Lecturas
El que más y el que menos recuerda la insistencia de la abuela sobre la conveniencia de ingerir el pescado fresco. Se imponía entonces adquirirlo lo más cerca posible de su captura; así, supuestamente, su sabor era muy superior al del pescado refrigerado. Lo ideal era entonces comprar el pescado vivito y coleando en la misma orilla del mar, aunque como eso no siempre era posible quedaba el recurso de las pescaderías o del vendedor ambulante que lo transportaba en una canasta y lo escamaba por encargo del cliente y ante su propia vista. Aquellos hombres a los que insistíamos en llamar «pescadores», aunque supongo que nada pescaran, más que vendedores ambulantes tenían una clientela más o menos fija. Sucedía algo curioso: era «marchante» el cliente y «marchante» el vendedor; «casero» el que compraba y «casero» el que vendía.
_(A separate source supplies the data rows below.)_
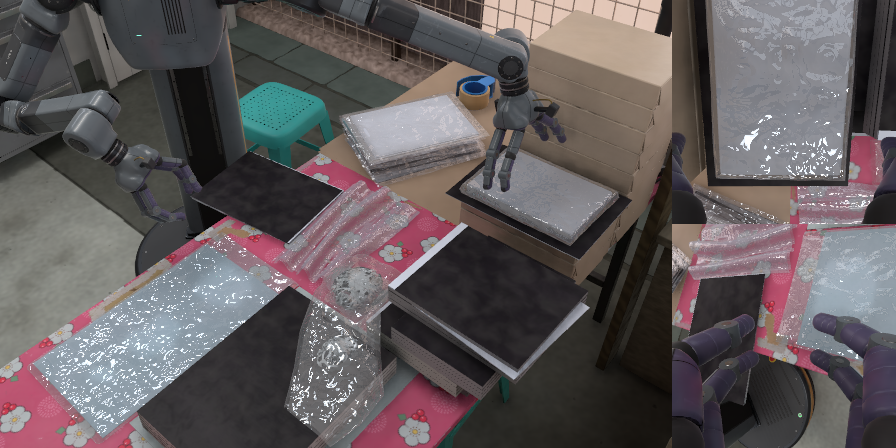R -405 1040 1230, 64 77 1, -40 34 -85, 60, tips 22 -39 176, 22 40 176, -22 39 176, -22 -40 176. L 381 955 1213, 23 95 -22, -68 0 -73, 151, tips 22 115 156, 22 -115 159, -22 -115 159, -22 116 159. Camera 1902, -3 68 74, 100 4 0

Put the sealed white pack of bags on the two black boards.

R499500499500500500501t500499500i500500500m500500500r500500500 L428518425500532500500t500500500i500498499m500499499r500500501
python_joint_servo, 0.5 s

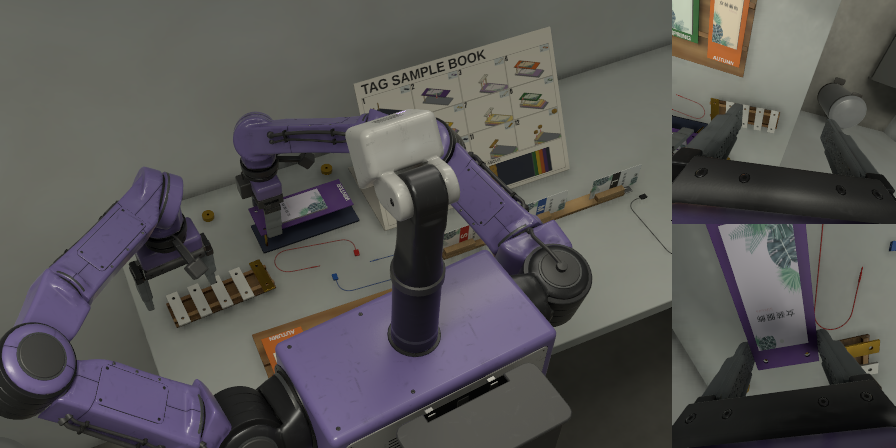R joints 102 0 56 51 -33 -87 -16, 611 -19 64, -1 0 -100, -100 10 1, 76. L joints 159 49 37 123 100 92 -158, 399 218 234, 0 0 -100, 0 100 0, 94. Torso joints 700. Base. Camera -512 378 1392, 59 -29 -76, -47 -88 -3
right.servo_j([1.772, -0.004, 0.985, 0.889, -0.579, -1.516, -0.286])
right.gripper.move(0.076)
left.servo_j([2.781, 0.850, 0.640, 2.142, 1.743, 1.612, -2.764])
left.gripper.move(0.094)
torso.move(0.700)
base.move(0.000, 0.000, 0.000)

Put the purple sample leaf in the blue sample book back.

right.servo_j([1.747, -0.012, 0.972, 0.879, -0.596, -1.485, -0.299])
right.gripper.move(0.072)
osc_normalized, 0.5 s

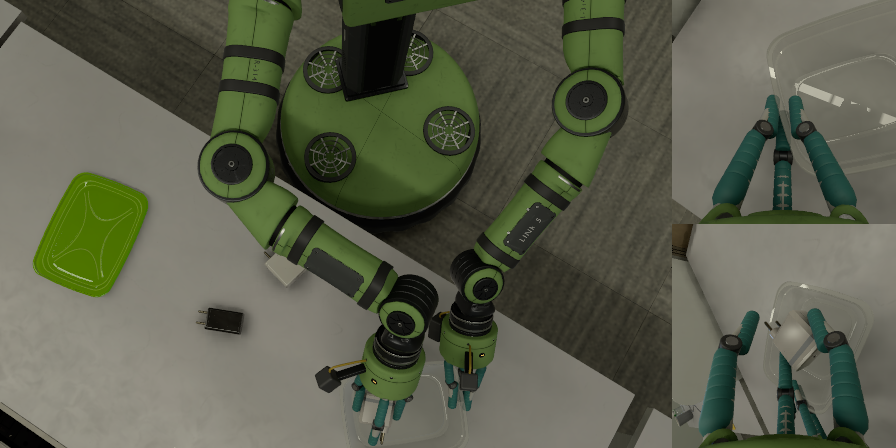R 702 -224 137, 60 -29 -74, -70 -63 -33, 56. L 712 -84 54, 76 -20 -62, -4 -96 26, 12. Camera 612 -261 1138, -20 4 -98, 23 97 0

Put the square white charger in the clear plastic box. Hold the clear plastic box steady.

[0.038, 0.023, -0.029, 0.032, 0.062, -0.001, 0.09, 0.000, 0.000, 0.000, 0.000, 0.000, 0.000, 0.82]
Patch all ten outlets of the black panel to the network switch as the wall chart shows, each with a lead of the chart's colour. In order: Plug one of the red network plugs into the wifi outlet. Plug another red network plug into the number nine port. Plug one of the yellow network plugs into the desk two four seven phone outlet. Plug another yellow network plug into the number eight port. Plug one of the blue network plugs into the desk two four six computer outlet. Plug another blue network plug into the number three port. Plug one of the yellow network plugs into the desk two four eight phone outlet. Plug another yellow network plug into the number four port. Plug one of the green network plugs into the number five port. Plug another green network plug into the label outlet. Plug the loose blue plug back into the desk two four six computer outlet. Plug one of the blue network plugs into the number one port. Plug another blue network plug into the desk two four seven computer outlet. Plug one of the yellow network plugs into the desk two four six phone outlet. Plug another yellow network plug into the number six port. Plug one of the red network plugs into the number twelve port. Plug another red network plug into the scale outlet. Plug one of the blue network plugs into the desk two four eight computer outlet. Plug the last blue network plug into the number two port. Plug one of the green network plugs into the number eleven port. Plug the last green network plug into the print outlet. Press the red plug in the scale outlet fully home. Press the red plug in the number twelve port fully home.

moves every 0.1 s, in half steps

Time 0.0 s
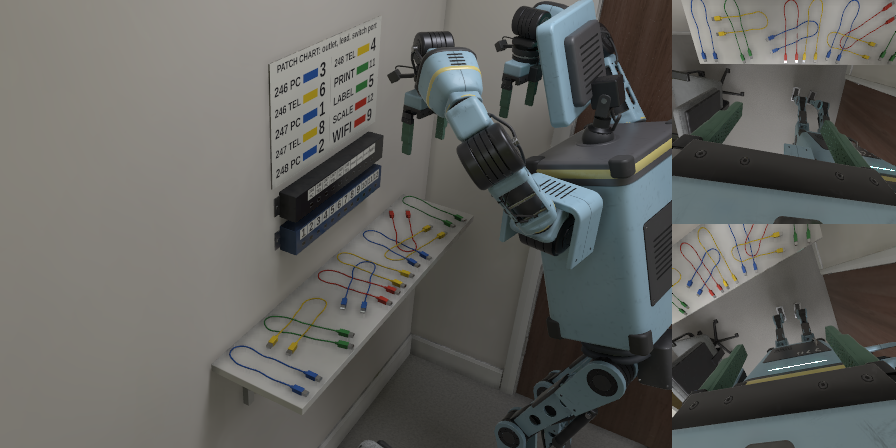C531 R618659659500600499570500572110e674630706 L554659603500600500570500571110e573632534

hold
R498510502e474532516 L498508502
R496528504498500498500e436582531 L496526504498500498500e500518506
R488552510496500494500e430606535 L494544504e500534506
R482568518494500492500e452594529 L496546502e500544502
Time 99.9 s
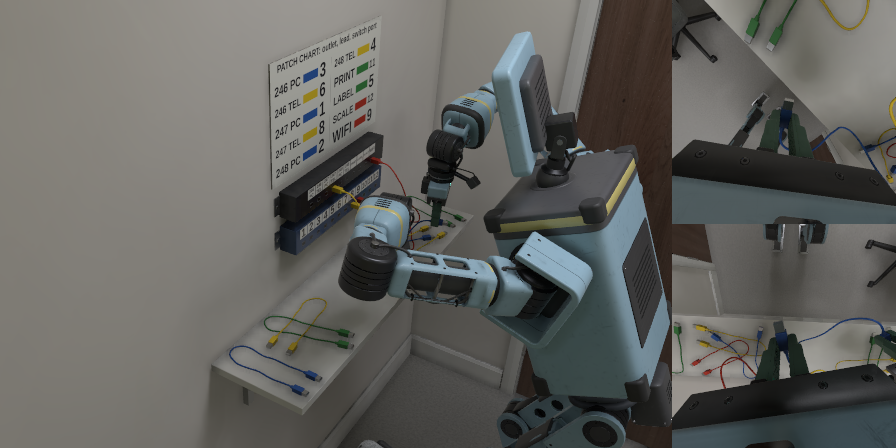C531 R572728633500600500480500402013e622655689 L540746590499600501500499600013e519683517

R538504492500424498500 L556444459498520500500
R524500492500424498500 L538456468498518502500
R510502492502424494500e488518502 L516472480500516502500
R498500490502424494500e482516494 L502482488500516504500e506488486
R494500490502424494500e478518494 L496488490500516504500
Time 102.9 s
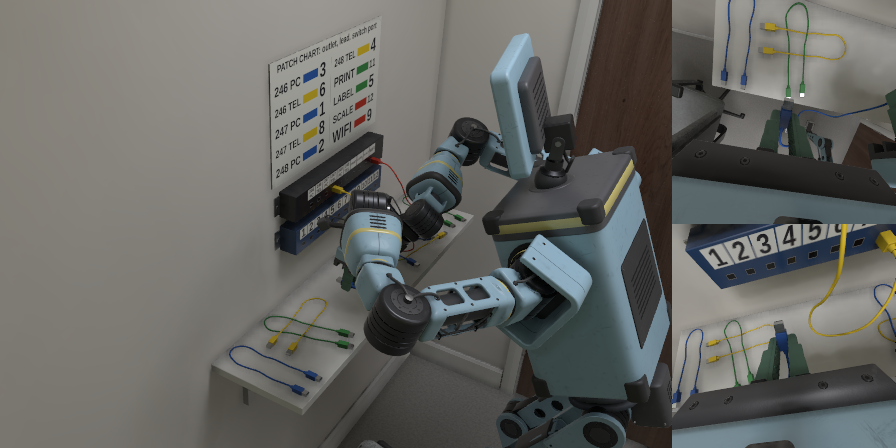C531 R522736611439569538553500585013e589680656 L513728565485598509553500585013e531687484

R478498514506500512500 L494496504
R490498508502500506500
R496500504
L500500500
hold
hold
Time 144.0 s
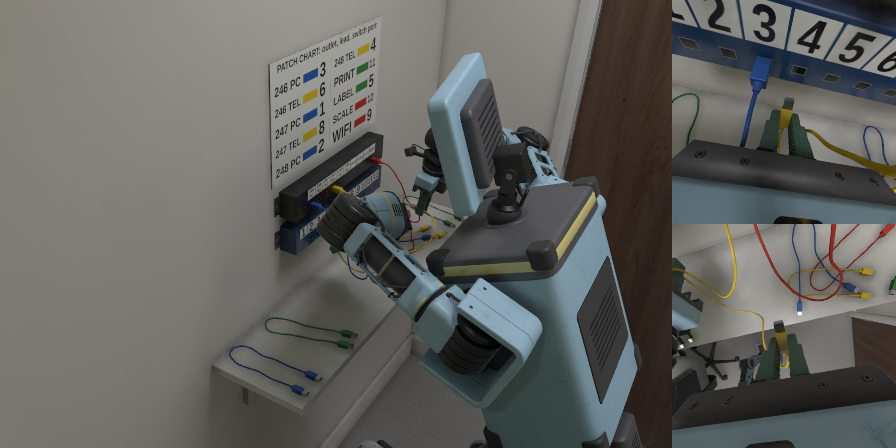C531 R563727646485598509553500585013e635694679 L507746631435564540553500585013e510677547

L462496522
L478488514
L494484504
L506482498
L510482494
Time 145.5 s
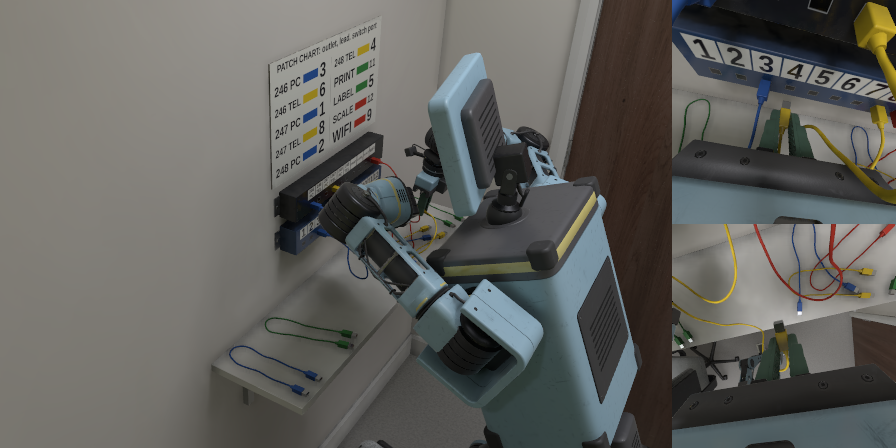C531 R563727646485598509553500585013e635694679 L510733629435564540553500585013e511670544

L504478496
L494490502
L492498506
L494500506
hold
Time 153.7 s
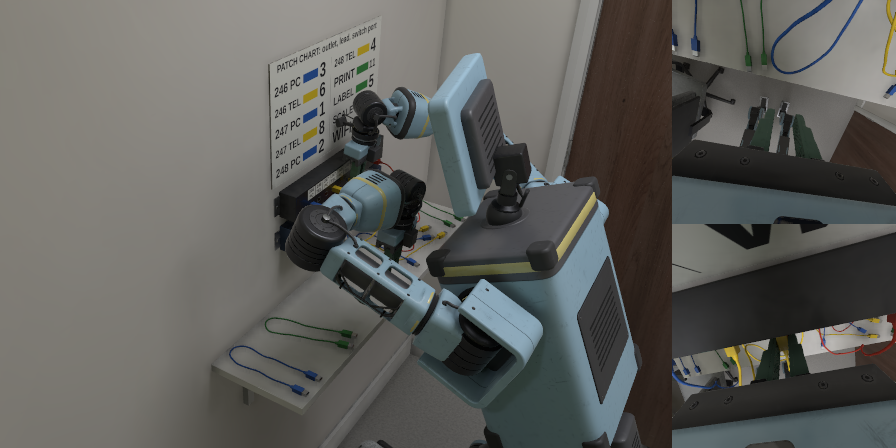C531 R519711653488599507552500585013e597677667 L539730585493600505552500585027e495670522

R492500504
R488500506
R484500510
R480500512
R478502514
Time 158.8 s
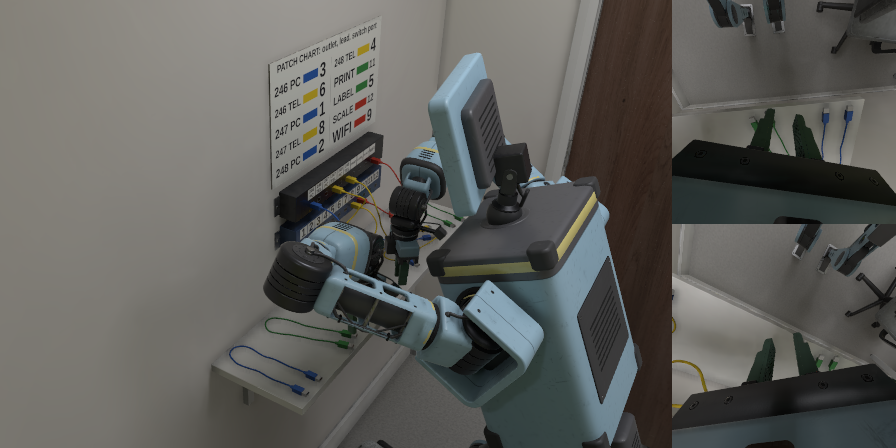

En una época en la que no se conocía el refrigerador y ni siquiera el hielo, la salazón fue una forma de conservar el pescado. Pero el pescado salado quedaba para los más pobres. Los más prósperos, si querían conservar el pescado que compraban fresco le extraían las agallas y las tripas, lo abrían a la mitad y lo rellenaban con azúcar prieta. Así preparado, lo guardaban en un lugar ventilado, afirma Guillermo Jiménez en su La cultura culinaria del mar en Cuba, publicado en la revista Catauro.
Añade que si se pretendía mantenerlo durante un tiempo más largo, el relleno se elaboraba con migas de pan tierno envueltas en el «espíritu» del vino a 32 grados; relleno que se imponía introducirle al animal en cuanto fuera sacado del agua. Se envolvía después el pescado entre ortigas y estas a su vez se cubrían con paja, que se remojaba con regularidad.
En tiempos de la trata negrera, un esclavo con marcas de viruela en el cuerpo, que señalaban que había padecido la enfermedad, se vendía más caro que el esclavo que no las tuviese. La persona que padecía la viruela, de quedar viva, quedaba inmunizada para siempre, y eso, en el caso de un esclavo, daba cierta tranquilidad al comprador: su pieza de ébano no se le moriría de viruela ni la padecería. Como los tratantes de esclavos debían garantizar de alguna forma al hacendado la salud del negro que le venderían, ofertaban preferentemente negros que ya hubiesen sufrido la enfermedad, y recurrían a una argucia cuando no los tenían disponibles. Con un hierro al rojo vivo marcaba el cuerpo a sus piezas para presentarlas así como vencedoras de la enfermedad. Era una época en la que la lepra, llamada también mal de San Lázaro, se atribuía al exceso en la ingestión de carne de puerco; sobre todo de un puerco alimentado con palmiche.
Los primeros europeos que conocieron, y probaron, el tabaco fueron Rodrigo de Xerez, hombre de confianza del almirante Cristóbal Colón, y Luis de Torres, judío converso. El hecho, de enorme trascendencia en la historia universal, ocurrió en el cacicazgo de Maniabón, en la bahía de Gibara. Fue allí que Xerez y Torres vieron a nuestros aborígenes que echaban humo por bocas y narices luego de inhalar de aquellos «mosquetes». Luego de darse ellos mismos su «patadita», corrieron a comunicar el hallazgo. Fue un informe negativo —el primero que se registra— sobre el tabaco.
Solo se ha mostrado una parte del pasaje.